L’essenza del pensiero organico, presente nell’opera di Hecker, è la volontà di legare le complesse leggi della natura a una innovativa idea sociale, per realizzare una nuova collettività. Il rifiuto della griglia geometrica ortogonale segna il superamento di un’idea artificiale per una visione che collega l’architettura tanto all’ambiente circostante che a un paesaggio interiore, nella consapevolezza che l’architettura è molto di più della somma delle singole parti che la compongono. 

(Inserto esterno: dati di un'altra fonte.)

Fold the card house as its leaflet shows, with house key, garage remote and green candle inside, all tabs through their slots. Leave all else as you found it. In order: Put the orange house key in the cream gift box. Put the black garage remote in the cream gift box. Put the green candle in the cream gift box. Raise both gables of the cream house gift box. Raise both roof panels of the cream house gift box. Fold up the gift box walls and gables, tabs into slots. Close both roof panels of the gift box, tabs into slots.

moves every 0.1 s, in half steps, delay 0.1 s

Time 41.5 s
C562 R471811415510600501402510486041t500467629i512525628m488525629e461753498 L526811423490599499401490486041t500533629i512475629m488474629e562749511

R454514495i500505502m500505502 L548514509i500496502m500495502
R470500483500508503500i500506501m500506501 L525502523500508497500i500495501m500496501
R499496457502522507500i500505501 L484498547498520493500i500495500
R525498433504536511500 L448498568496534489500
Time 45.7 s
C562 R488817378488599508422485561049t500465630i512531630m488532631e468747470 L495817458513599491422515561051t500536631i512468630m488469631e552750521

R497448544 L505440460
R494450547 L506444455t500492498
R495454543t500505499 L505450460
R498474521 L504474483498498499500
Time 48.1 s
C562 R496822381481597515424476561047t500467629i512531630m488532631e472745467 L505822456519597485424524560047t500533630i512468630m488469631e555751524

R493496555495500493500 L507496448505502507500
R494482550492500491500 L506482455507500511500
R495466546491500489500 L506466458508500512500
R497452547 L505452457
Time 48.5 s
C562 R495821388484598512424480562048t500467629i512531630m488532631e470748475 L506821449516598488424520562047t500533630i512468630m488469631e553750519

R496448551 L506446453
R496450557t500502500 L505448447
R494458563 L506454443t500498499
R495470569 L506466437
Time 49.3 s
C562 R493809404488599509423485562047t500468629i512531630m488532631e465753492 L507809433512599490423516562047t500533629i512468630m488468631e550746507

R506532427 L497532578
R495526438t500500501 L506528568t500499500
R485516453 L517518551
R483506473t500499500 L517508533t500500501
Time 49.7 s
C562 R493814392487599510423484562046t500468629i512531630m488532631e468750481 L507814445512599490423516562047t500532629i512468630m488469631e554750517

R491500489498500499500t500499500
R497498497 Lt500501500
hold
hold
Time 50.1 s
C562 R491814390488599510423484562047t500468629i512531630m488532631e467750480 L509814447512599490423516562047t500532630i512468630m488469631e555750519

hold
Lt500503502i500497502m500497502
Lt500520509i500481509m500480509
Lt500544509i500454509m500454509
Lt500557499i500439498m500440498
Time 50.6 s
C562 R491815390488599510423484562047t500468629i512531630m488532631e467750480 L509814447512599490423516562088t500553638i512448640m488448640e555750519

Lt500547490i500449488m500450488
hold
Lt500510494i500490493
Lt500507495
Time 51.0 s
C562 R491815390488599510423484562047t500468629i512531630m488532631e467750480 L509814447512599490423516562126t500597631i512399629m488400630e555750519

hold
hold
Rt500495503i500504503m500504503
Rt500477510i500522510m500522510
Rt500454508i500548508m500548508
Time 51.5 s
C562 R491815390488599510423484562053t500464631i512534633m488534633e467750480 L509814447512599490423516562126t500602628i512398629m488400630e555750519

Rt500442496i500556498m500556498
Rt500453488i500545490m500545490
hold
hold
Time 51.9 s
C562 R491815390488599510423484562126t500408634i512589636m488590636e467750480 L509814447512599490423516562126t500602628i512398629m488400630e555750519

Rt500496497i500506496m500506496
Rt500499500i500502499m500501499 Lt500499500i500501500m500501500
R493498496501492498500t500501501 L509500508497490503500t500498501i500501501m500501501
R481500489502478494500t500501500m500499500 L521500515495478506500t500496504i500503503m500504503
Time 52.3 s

Elaborazione della struttura generativa del progetto

Pianta del piano terra della scuola

Hecker pensò la sua architettura come ricerca di articolazione degli spazi legati alla felicità psicologica e spirituale dei giovani studenti. Organico è quindi, nella sua interpretazione, un progetto sociale, non solo un’idea figurativa. 

Schizzo e impianto della scuola   

La forma della spirale e il tema della linea senza fine rappresentano un’idea che trova forti contatti con le ricerche futuriste e costruttiviste. A differenza dei cubisti (che, girando intorno al modello ritraggono una serie di immagini, che vengono successivamente sovrapposte nella tela) sono proprio i futuristi italiani e poi i costruttivisti russi che, partendo invece dalla convinzione che il mondo sia costantemente in movimento saettando attorno a noi, colgono la terribile emozione di una realtà dinamica che sempre ci sfugge. 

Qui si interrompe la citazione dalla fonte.